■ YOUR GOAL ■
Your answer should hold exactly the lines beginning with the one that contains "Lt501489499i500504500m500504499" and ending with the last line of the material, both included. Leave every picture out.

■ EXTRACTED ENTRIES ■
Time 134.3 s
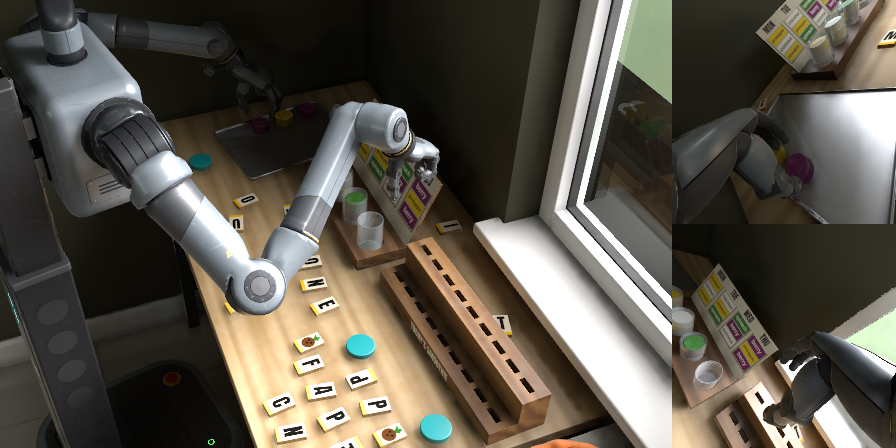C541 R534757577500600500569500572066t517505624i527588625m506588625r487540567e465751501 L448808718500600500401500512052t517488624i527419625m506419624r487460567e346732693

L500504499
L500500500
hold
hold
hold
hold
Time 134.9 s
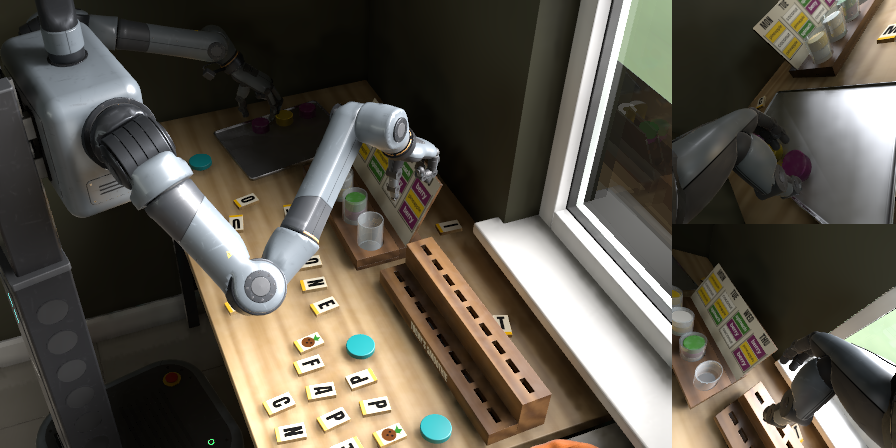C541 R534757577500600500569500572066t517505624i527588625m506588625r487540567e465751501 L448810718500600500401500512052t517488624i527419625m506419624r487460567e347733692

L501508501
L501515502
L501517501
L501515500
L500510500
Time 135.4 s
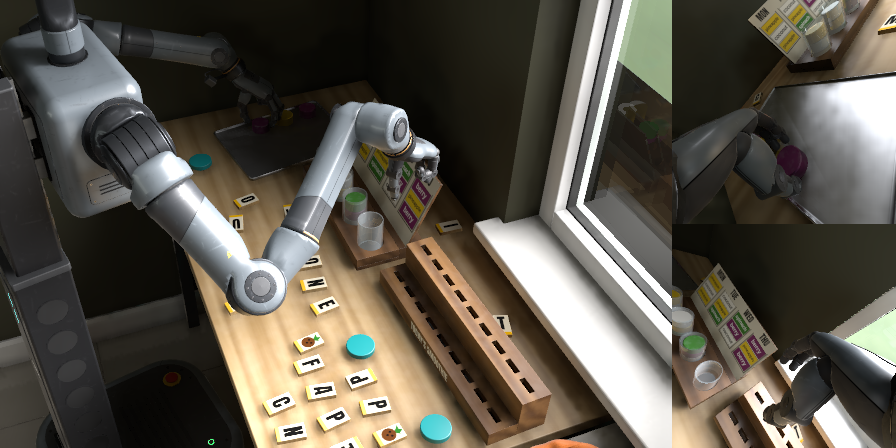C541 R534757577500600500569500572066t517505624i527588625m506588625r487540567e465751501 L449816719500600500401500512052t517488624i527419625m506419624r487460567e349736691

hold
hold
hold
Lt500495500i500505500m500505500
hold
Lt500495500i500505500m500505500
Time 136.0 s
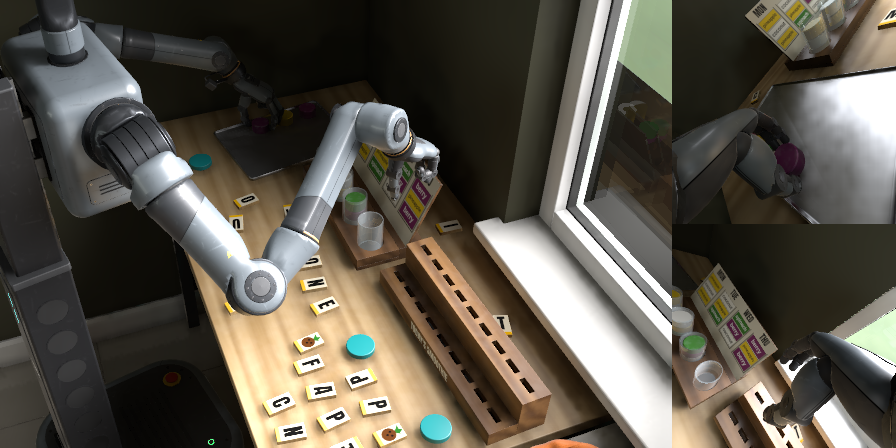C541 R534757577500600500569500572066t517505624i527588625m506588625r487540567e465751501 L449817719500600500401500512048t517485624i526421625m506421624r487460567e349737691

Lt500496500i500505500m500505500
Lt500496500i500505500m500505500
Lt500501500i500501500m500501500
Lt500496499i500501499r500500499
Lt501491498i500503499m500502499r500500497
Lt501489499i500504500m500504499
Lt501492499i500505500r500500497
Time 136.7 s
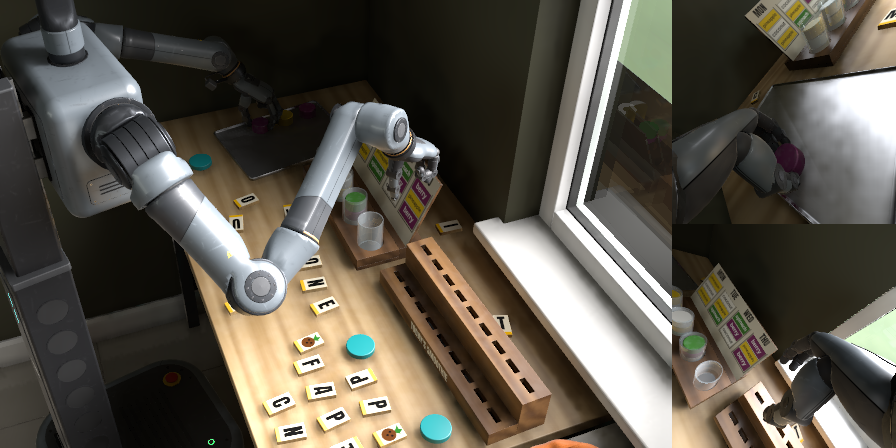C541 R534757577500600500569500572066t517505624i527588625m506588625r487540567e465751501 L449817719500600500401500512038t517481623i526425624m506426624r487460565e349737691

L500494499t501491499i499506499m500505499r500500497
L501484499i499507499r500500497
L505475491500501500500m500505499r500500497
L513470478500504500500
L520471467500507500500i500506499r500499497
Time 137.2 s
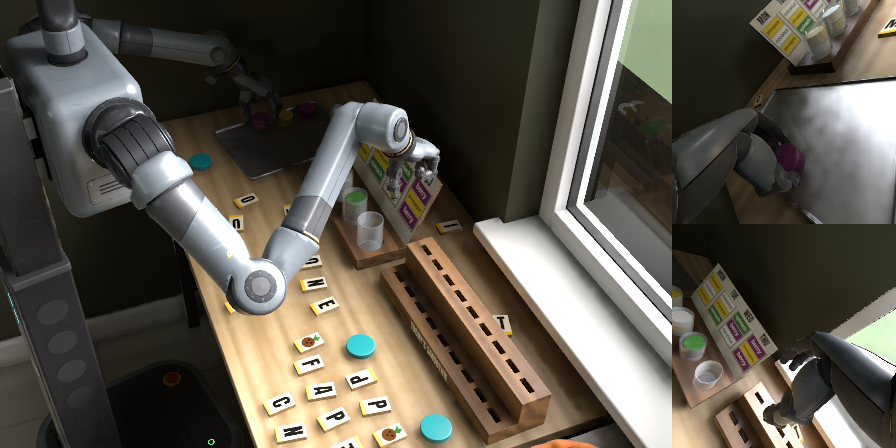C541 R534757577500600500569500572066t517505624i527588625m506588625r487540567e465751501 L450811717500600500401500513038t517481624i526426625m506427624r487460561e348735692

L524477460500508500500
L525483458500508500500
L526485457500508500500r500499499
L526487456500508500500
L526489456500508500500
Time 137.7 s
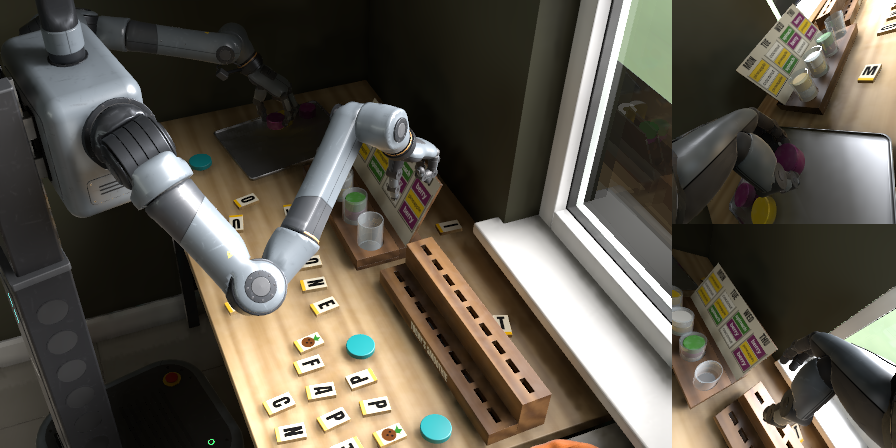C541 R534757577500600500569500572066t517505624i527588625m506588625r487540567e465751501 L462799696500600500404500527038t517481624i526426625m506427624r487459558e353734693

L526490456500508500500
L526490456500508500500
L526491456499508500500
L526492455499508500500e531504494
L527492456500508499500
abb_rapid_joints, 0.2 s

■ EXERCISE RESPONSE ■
Lt501489499i500504500m500504499
Lt501492499i500505500r500500497
Time 136.7 s
C541 R534757577500600500569500572066t517505624i527588625m506588625r487540567e465751501 L449817719500600500401500512038t517481623i526425624m506426624r487460565e349737691

L500494499t501491499i499506499m500505499r500500497
L501484499i499507499r500500497
L505475491500501500500m500505499r500500497
L513470478500504500500
L520471467500507500500i500506499r500499497
Time 137.2 s
C541 R534757577500600500569500572066t517505624i527588625m506588625r487540567e465751501 L450811717500600500401500513038t517481624i526426625m506427624r487460561e348735692

L524477460500508500500
L525483458500508500500
L526485457500508500500r500499499
L526487456500508500500
L526489456500508500500
Time 137.7 s
C541 R534757577500600500569500572066t517505624i527588625m506588625r487540567e465751501 L462799696500600500404500527038t517481624i526426625m506427624r487459558e353734693

L526490456500508500500
L526490456500508500500
L526491456499508500500
L526492455499508500500e531504494
L527492456500508499500
abb_rapid_joints, 0.2 s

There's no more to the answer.